Эти видения-картины фантастическим реализмом деталей и цельностью обобщающего настроения вызывают чувство, похожее на испуг. Мы смотрим на них, подчиняясь внушениям художника, и бред его кажется вещим. Правда исторической панорамы становится откровением. В трагизме воскрешенной эпохи раскрывается загадочная, трагичная глубина народной души...
Демоническое начало
Скорбные женские лица с лихорадочным блеском глаз, искушающие сладострастной девственностью, сумрачные лбы осужденных на смерть, лохмотья калек, бледные улыбки юродивых и сатанинский смех палачей, руки, проклинающие и поднятые для благословения и повисшие в бессильном отчаянии, взгляды, полные ненависти, страстной мольбы и страстного ужаса, - и всегда толпа, всегда смятенность толпы, то ждущей кровавых казней на тесных улицах древней Москвы, то вырастающей в варварское полчище на сибирских прибережьях, то воодушевленной подвигом на льдинах суворовских Альп - вот Суриков!
Несомненно стихийный талант, прозревший темную сущность восточнославянской стихии: ее роковое, грозное начало.
В задумчивых глазах его героинь - раздвоенность морального самосознания - мучительное опьянение, которое Достоевский назвал "надрывом"... Они стоят в толпе, и порывисто вглядываются в лица приговоренных на казнь и шепчут суеверно молитвы; они никогда не улыбаются, хрупкие, красивые и мятежные - страдальческие царевны, монахини теремов, в чарах сказки прошлого. И рядом с ними еще угрюмее смотрят мужские лица с длинными бородами и взъерошенными кудрями, старые и молодые, с тем же упорным взглядом исподлобья: стрельцы в железных оковах, бояре, странники, солдаты.
Зловещими силуэтами выделяются их костистые профили, сутулые спины.

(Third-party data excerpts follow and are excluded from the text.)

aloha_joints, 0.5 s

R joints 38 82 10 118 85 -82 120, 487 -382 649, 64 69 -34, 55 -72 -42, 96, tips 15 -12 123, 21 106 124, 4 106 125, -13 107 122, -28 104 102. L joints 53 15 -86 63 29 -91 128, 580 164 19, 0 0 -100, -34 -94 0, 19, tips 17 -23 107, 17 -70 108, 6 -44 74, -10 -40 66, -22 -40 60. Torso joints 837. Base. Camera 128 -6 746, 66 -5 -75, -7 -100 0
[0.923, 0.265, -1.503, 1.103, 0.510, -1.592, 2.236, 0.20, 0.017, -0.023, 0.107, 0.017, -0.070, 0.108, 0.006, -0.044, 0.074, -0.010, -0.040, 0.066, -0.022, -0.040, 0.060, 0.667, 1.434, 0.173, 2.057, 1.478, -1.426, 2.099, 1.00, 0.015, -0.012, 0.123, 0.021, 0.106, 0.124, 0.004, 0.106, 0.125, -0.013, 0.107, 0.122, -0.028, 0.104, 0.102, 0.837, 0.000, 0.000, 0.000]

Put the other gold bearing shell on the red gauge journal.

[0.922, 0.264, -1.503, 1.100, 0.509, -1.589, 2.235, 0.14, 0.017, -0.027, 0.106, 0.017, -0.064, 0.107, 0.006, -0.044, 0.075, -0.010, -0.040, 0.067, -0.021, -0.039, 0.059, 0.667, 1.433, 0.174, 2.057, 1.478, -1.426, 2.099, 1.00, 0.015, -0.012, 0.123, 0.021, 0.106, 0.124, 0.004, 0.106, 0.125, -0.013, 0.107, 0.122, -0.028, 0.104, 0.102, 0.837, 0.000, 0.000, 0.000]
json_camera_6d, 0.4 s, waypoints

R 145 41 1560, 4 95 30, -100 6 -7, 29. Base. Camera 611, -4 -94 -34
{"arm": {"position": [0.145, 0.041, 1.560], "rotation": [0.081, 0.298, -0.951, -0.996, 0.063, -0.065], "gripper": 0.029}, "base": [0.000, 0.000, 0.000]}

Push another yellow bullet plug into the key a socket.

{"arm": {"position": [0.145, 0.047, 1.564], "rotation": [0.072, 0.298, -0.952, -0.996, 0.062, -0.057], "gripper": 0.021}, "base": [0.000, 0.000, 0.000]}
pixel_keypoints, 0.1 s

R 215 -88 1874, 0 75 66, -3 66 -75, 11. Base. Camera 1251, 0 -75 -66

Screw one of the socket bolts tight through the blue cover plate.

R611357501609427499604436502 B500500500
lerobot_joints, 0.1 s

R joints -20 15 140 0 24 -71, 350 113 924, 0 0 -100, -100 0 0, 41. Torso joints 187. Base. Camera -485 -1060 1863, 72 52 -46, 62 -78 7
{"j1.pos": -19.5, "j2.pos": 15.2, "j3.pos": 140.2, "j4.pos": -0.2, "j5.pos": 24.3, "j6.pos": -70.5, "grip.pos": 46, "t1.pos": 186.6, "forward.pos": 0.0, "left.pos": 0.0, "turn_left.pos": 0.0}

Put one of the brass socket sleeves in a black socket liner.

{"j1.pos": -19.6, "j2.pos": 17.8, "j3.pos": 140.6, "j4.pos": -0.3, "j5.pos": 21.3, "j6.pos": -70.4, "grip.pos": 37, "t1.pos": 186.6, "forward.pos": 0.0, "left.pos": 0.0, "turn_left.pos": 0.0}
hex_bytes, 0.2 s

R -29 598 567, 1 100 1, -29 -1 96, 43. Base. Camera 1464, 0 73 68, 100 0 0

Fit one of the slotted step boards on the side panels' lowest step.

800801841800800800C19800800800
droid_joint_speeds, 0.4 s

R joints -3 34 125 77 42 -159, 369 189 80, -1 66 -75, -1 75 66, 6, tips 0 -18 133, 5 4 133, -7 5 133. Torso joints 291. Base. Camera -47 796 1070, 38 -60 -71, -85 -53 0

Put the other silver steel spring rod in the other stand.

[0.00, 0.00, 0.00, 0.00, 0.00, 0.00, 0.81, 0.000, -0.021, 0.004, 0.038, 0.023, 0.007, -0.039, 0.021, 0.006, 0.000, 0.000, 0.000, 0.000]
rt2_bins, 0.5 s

От них веет былинной удалью и сумраком монастырской кельи, простором волжских степей и зарослями доисторического леса. В каждом чувствуется личность, познавшая свое право на жизнь и смерть, но в них есть и общее, одинаково присущее всем... Как женщины-царевны Сурикова, бледные героини в кокошниках и узорных душегрейках, так и эти угрюмые герои в казацких шапках и петровских киверах - образы-символы народной души. Художник понял в этой "душе племени" демоническую основу: трагизм острых контрастов, смесь варварства, буйной "татарщины" с экстазом моральных "надрывов" и религиозного отречения, - довизантийской эпической силы с робостью церковно-бытового смирения, смесь жестокости, юродства, разгула, подвижничества, душевной муки, любви.
Мне кажется, что, называя Сурикова мистиком и символистом, мы подразумеваем именно это... Суриков не столько бытовой художник, сколько психолог, заглянувший "по ту сторону" обычной психологии и увидевший мистические бездны там, где прежде видели только "быт".
"А как любил Суриков жизнь! Ту жизнь, которая обогащала его картины. Исторические темы, им выбираемые, были часто лишь "ярлыком", "названием", так сказать, его картин, а подлинное содержание их было то, что видел, пережил, чем был поражен когда-то ум,, сердце, глаз внутренний и внешний Сурикова, и тогда он в своих изображениях - назывались ли они картинами, этюдами или портретами - достигал своего "максимума", когда этому максимуму соответствовала сила, острота, глубина восприятия."